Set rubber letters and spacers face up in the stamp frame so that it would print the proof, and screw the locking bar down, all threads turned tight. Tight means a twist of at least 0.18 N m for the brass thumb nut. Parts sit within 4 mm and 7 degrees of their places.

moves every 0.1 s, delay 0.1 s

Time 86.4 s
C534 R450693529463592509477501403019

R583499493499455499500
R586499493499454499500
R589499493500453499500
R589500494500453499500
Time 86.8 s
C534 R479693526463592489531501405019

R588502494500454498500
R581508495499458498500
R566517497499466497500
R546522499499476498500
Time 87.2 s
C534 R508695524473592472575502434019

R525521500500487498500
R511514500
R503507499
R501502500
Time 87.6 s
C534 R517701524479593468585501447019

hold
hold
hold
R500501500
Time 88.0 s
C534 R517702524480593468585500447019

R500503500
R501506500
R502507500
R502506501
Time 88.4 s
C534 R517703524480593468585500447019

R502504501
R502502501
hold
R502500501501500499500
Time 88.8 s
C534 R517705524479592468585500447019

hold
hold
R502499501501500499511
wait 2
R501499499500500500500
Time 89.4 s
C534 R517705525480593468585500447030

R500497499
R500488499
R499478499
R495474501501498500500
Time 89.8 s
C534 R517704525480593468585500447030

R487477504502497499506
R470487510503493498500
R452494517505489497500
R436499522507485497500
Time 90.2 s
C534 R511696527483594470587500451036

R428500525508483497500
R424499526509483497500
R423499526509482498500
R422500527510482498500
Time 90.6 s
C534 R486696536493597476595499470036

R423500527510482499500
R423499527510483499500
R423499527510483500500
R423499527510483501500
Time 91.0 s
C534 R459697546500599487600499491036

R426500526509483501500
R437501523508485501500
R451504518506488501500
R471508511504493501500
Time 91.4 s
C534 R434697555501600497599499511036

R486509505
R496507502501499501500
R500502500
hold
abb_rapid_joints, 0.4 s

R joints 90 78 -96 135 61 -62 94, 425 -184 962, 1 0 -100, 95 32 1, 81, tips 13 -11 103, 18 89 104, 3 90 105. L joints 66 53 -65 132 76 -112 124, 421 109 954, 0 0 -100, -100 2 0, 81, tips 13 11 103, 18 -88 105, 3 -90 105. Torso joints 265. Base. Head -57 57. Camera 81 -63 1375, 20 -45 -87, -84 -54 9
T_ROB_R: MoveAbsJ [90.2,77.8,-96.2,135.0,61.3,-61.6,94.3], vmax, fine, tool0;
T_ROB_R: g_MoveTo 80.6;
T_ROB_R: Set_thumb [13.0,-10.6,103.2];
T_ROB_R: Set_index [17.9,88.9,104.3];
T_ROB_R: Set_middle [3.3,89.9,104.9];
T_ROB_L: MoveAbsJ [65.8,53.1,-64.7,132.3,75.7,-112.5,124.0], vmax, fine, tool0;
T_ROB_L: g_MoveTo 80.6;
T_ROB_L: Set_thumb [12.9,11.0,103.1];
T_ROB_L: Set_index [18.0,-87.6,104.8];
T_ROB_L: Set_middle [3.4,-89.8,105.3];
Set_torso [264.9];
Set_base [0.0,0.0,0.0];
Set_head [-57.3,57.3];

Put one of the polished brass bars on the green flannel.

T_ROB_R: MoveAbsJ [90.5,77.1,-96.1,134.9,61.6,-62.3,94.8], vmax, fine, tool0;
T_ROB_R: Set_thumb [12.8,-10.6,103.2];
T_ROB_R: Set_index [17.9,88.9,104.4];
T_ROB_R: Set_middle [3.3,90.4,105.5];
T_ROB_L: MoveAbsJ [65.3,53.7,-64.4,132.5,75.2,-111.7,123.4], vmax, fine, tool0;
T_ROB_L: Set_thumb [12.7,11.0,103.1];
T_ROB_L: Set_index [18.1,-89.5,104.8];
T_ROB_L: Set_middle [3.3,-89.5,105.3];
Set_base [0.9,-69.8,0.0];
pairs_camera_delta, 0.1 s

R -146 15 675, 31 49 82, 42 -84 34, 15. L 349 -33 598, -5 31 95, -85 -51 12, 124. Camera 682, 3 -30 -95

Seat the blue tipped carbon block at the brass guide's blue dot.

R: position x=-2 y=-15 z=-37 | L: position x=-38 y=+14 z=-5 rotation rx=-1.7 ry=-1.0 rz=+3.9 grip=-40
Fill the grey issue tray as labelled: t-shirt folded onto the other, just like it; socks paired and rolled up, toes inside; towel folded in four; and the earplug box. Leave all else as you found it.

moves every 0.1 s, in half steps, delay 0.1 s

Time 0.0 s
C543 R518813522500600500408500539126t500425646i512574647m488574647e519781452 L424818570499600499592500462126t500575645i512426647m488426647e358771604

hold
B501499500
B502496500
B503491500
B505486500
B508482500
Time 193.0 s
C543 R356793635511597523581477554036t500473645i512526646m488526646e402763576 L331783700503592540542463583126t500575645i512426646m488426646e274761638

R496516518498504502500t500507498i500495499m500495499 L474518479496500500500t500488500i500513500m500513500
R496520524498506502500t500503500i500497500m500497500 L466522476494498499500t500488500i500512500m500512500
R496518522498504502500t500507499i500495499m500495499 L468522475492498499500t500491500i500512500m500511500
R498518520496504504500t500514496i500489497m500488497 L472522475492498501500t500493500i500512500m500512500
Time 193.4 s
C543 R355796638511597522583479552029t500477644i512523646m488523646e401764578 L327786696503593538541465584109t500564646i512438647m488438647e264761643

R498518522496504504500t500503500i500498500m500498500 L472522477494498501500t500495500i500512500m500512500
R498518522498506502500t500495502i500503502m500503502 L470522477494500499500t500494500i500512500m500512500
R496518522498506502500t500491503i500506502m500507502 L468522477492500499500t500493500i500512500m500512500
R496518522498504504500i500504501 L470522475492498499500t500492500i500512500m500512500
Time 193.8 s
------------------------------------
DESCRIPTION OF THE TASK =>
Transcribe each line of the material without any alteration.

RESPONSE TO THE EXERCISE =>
Set rubber letters and spacers face up in the stamp frame so that it would print the proof, and screw the locking bar down, all threads turned tight. Tight means a twist of at least 0.18 N m for the brass thumb nut. Parts sit within 4 mm and 7 degrees of their places.

moves every 0.1 s, delay 0.1 s

Time 86.4 s
C534 R450693529463592509477501403019

R583499493499455499500
R586499493499454499500
R589499493500453499500
R589500494500453499500
Time 86.8 s
C534 R479693526463592489531501405019

R588502494500454498500
R581508495499458498500
R566517497499466497500
R546522499499476498500
Time 87.2 s
C534 R508695524473592472575502434019

R525521500500487498500
R511514500
R503507499
R501502500
Time 87.6 s
C534 R517701524479593468585501447019

hold
hold
hold
R500501500
Time 88.0 s
C534 R517702524480593468585500447019

R500503500
R501506500
R502507500
R502506501
Time 88.4 s
C534 R517703524480593468585500447019

R502504501
R502502501
hold
R502500501501500499500
Time 88.8 s
C534 R517705524479592468585500447019

hold
hold
R502499501501500499511
wait 2
R501499499500500500500
Time 89.4 s
C534 R517705525480593468585500447030

R500497499
R500488499
R499478499
R495474501501498500500
Time 89.8 s
C534 R517704525480593468585500447030

R487477504502497499506
R470487510503493498500
R452494517505489497500
R436499522507485497500
Time 90.2 s
C534 R511696527483594470587500451036

R428500525508483497500
R424499526509483497500
R423499526509482498500
R422500527510482498500
Time 90.6 s
C534 R486696536493597476595499470036

R423500527510482499500
R423499527510483499500
R423499527510483500500
R423499527510483501500
Time 91.0 s
C534 R459697546500599487600499491036

R426500526509483501500
R437501523508485501500
R451504518506488501500
R471508511504493501500
Time 91.4 s
C534 R434697555501600497599499511036

R486509505
R496507502501499501500
R500502500
hold
abb_rapid_joints, 0.4 s

R joints 90 78 -96 135 61 -62 94, 425 -184 962, 1 0 -100, 95 32 1, 81, tips 13 -11 103, 18 89 104, 3 90 105. L joints 66 53 -65 132 76 -112 124, 421 109 954, 0 0 -100, -100 2 0, 81, tips 13 11 103, 18 -88 105, 3 -90 105. Torso joints 265. Base. Head -57 57. Camera 81 -63 1375, 20 -45 -87, -84 -54 9
T_ROB_R: MoveAbsJ [90.2,77.8,-96.2,135.0,61.3,-61.6,94.3], vmax, fine, tool0;
T_ROB_R: g_MoveTo 80.6;
T_ROB_R: Set_thumb [13.0,-10.6,103.2];
T_ROB_R: Set_index [17.9,88.9,104.3];
T_ROB_R: Set_middle [3.3,89.9,104.9];
T_ROB_L: MoveAbsJ [65.8,53.1,-64.7,132.3,75.7,-112.5,124.0], vmax, fine, tool0;
T_ROB_L: g_MoveTo 80.6;
T_ROB_L: Set_thumb [12.9,11.0,103.1];
T_ROB_L: Set_index [18.0,-87.6,104.8];
T_ROB_L: Set_middle [3.4,-89.8,105.3];
Set_torso [264.9];
Set_base [0.0,0.0,0.0];
Set_head [-57.3,57.3];

Put one of the polished brass bars on the green flannel.

T_ROB_R: MoveAbsJ [90.5,77.1,-96.1,134.9,61.6,-62.3,94.8], vmax, fine, tool0;
T_ROB_R: Set_thumb [12.8,-10.6,103.2];
T_ROB_R: Set_index [17.9,88.9,104.4];
T_ROB_R: Set_middle [3.3,90.4,105.5];
T_ROB_L: MoveAbsJ [65.3,53.7,-64.4,132.5,75.2,-111.7,123.4], vmax, fine, tool0;
T_ROB_L: Set_thumb [12.7,11.0,103.1];
T_ROB_L: Set_index [18.1,-89.5,104.8];
T_ROB_L: Set_middle [3.3,-89.5,105.3];
Set_base [0.9,-69.8,0.0];
pairs_camera_delta, 0.1 s

R -146 15 675, 31 49 82, 42 -84 34, 15. L 349 -33 598, -5 31 95, -85 -51 12, 124. Camera 682, 3 -30 -95

Seat the blue tipped carbon block at the brass guide's blue dot.

R: position x=-2 y=-15 z=-37 | L: position x=-38 y=+14 z=-5 rotation rx=-1.7 ry=-1.0 rz=+3.9 grip=-40
Fill the grey issue tray as labelled: t-shirt folded onto the other, just like it; socks paired and rolled up, toes inside; towel folded in four; and the earplug box. Leave all else as you found it.

moves every 0.1 s, in half steps, delay 0.1 s

Time 0.0 s
C543 R518813522500600500408500539126t500425646i512574647m488574647e519781452 L424818570499600499592500462126t500575645i512426647m488426647e358771604

hold
B501499500
B502496500
B503491500
B505486500
B508482500
Time 193.0 s
C543 R356793635511597523581477554036t500473645i512526646m488526646e402763576 L331783700503592540542463583126t500575645i512426646m488426646e274761638

R496516518498504502500t500507498i500495499m500495499 L474518479496500500500t500488500i500513500m500513500
R496520524498506502500t500503500i500497500m500497500 L466522476494498499500t500488500i500512500m500512500
R496518522498504502500t500507499i500495499m500495499 L468522475492498499500t500491500i500512500m500511500
R498518520496504504500t500514496i500489497m500488497 L472522475492498501500t500493500i500512500m500512500
Time 193.4 s
C543 R355796638511597522583479552029t500477644i512523646m488523646e401764578 L327786696503593538541465584109t500564646i512438647m488438647e264761643

R498518522496504504500t500503500i500498500m500498500 L472522477494498501500t500495500i500512500m500512500
R498518522498506502500t500495502i500503502m500503502 L470522477494500499500t500494500i500512500m500512500
R496518522498506502500t500491503i500506502m500507502 L468522477492500499500t500493500i500512500m500512500
R496518522498504504500i500504501 L470522475492498499500t500492500i500512500m500512500
Time 193.8 s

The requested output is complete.